Она уронила голову на подушку и закрыла глаза. Сдерживаться, похоже, ей стало невмоготу, и раздался сдавленный плач.

Вот чего я не мог выносить, так это женских слез! Ситуация, похоже, стала заходить нас в окончательный тупик.

Я присел у нее в ногах, нежно провел рукой по ее бедру, изгиб которого даже сквозь плед действительно был очень красивым, и она озадаченно притихла. Мне многое хотелось ей сказать, и по работе, и в личном плане, однако я прекрасно понимал, что любое мое слово все испортит. Я словно двигатель с забитым напрочь фильтром или безнадежно протекающим маслопроводом еще работал, но в любой момент мог выйти из строя. Сердце мое чувствовало, что Милена создана для меня, но ее власть надо мной крепко мешала нашей совместной творческой работе. Мне хотелось не талант из нее выжимать, а на руках носить, вот в чем была проблема!

Вдруг она села в постели, взяла мою руку в обе свои и, словно это была рука патриарха, отца родного, благоговейно поцеловала ее. Сладостный ток пронзил мое тело, и отнюдь не отцовские переживания властно схватили меня за горло.

– Сергей Владиленович, я верю в вас как в бога! Я вижу, – вы очень стесняетесь меня. Прошу вас, не стесняйтесь! Я – обыкновенная земная баба, просто с некоторым шармом, вот и вся разница, то есть разницы практически никакой. Все, что вы мне скажете, я сделаю! Только, пожалуйста, скажите…
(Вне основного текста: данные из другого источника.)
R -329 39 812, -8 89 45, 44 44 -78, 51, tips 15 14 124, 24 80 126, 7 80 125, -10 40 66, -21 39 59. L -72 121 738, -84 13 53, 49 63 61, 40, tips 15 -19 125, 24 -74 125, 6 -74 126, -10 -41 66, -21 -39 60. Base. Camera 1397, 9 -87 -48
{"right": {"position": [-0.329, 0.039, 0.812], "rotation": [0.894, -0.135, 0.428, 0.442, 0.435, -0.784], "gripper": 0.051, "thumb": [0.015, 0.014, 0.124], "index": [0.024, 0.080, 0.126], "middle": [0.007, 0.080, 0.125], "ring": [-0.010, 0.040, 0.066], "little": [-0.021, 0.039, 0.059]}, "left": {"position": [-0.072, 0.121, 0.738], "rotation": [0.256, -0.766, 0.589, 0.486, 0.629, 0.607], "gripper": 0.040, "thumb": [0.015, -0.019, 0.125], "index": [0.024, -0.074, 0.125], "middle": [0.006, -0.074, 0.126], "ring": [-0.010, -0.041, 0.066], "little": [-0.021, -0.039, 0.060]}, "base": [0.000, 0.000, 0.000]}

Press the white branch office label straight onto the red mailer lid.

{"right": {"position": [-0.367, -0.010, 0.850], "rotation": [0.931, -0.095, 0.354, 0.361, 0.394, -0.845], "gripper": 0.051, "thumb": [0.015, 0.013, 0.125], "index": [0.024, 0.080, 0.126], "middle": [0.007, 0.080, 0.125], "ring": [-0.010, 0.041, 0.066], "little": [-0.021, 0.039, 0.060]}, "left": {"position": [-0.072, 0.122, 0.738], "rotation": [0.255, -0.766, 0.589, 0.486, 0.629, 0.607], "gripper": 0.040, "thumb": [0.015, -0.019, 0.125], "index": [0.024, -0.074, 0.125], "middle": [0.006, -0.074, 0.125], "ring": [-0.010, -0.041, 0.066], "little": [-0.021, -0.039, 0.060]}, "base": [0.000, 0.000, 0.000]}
После этого трепетного разговора все, что внутри меня стояло на голове, вернулось обратно на ноги. Я не мог от нее ничего потребовать, но теперь требовала Она, а ее слово для меня было словом богини.

Через две недели у нее прорезался голос, и она стала попадать почти во все ноты правильно, а через два месяца моего бешеного хардкора, от которого она плакала по ночам, – я слышал, проходя мимо ее каюты, – мы записали альбом.

Еще через месяц Милена поехала с моими песнями по России. Средства потекли почти сразу. Ставка, которую сделал Рогожин, как всегда, оказалась верной. Ее очаровательная внешность и особенный тембр голоса имели бешеный успех. Зрителю казалось, что с ним по душам разговаривает простая девушка, которая в то же время выглядела как воплощение всех его мечт.

– Сегодня я спою вам несколько песен, и все жизненные узелки, которые, конечно, есть у каждого, так устроена жизнь, обязательно развяжутся, вот увидите!..

Такими теплыми дружескими словами Милена неизменно предваряла свои концерты, и слова эти неизменно оказывались пророческими. Молва об Идее Фикс, такой сценический псевдоним она взяла по совету Рогожина, мигом разнеслась по провинциальным городам. Народ валил на ее концерты, словно на сеансы знаменитой ясновидящей. Действительно ли исполнение ею моих песен было настолько сильным по воздействию на судьбы людей или может быть зрители просто занимались самовнушением, созерцая ее на сцене, не знаю, не могу сказать, но популярность Идеи Фикс росла как на дрожжах.